Stark, bless him, is too inebriated to do more than frown and sway on his feet, tripping over thin air.
“Then do something about it,” he snaps before walking away in a more or less straight line, Friday’s tiny voice chirping directions to him.
So maybe it’s an act of rebellion when he decides to take Steve Grant’s life for himself.
Until then, he’d been tiptoeing around the man’s life, carefully walking around the shattered remains of who he was supposed to be, like a cat set loose in a china shop, neatly squeezing himself in the empty spaces that Steve Grant had left behind.
After six months of waiting for Steve Grant’s memories to come back, he decides to stop being a cat and to turn into the proverbial bull instead.
He starts by asking Marie-Jeanne if she has anything he could use to decorate his apartment. Her eyes glitter behind the green plastic rim of her glasses – she found them on her own for once – and soon, the black and white Grand Canyon pictures are thrown into the trash, replaced by Art Nouveau prints by Alphons Mucha and vintage posters advertising French movies from the 60s. Then, because Steve’s feeling particularly sick of unicolor tees, beige plaid shirts and straight blue jeans, he gathers up his courage and asks one of his classmates if she knows any good thrift shops to get clothes.

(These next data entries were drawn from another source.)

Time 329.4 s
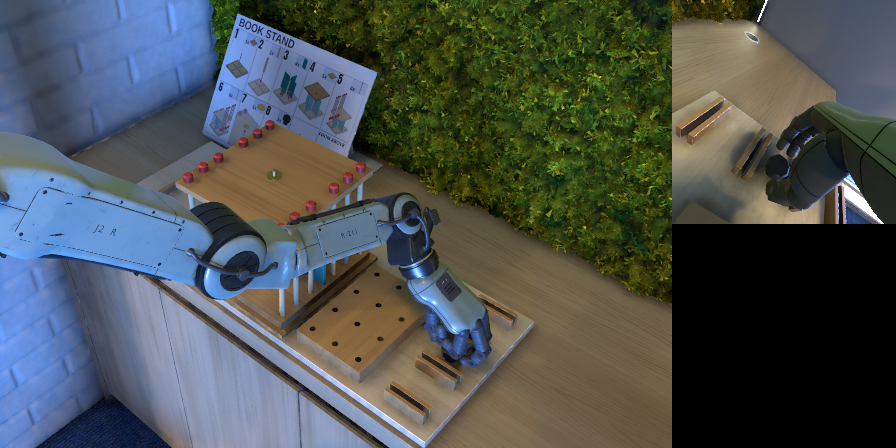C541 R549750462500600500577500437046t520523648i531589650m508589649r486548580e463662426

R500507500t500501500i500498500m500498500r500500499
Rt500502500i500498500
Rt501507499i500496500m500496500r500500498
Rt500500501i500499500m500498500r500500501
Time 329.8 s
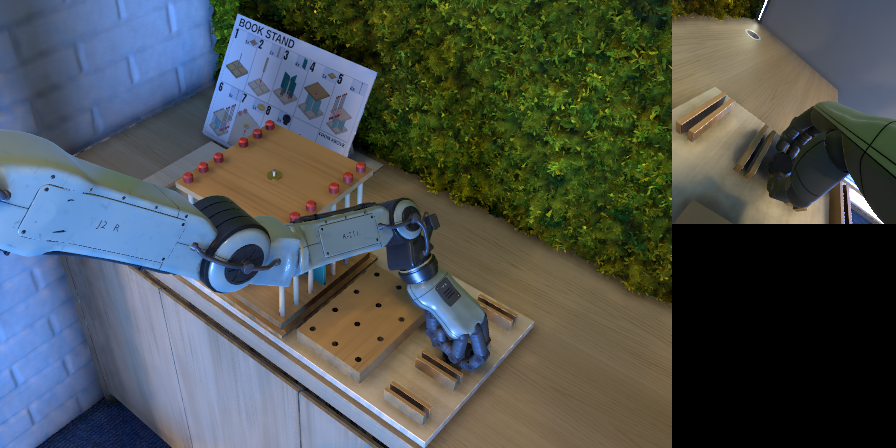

The girl, who has been sitting behind him since the semester re-started a month after the Blip, looks at him like he sprouted a second head but ultimately says she’ll get back to him.
And she does get back to him, catching up with him at the end of the lecture on the queer literature of Jean Genet, and asks him for his phone. Steve extends it gingerly, and the girl taps her own SI phone against his, instantly downloading their contact info.

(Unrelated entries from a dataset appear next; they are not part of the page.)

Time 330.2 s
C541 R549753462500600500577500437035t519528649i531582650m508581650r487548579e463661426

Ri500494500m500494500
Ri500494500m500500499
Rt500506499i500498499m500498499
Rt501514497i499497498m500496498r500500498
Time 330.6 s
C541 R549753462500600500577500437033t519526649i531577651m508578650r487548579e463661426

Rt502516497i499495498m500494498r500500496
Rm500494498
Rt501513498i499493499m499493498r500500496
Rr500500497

“I’ll send you some addresses later today.”
After Steve thanks her, she looks him up and down, eyeing his tee-plaid shirt-blue jeans combination from behind her bubblegum pink bangs. Half of the people in Steve’s art history and French lit classes have pastel hair, ranging from hot pink to baby blue to every color of the rainbow.
“We can go together this weekend if you want,” she eventually says with what sounds an awful lot like pity in her voice.
“Yeah, I’d like that,” he answers, because as much as he desperately wants to get rid of the remnants of Steve Grant’s flavorless personality, he has no idea where to start.
“I’m Steve, by the way,” he reaches out, introducing himself formally.
His classmate gives him the same bewildered look as before, but she does take his hand and shakes it.
“Erin,” she answers. “I’ll text you the details for this weekend.”
They wave and part ways. Then, Steve takes his phone out again, and gleefully takes it off the silent mode.
You hear that, Grant, you sorry bastard? We’re gonna do something with your life.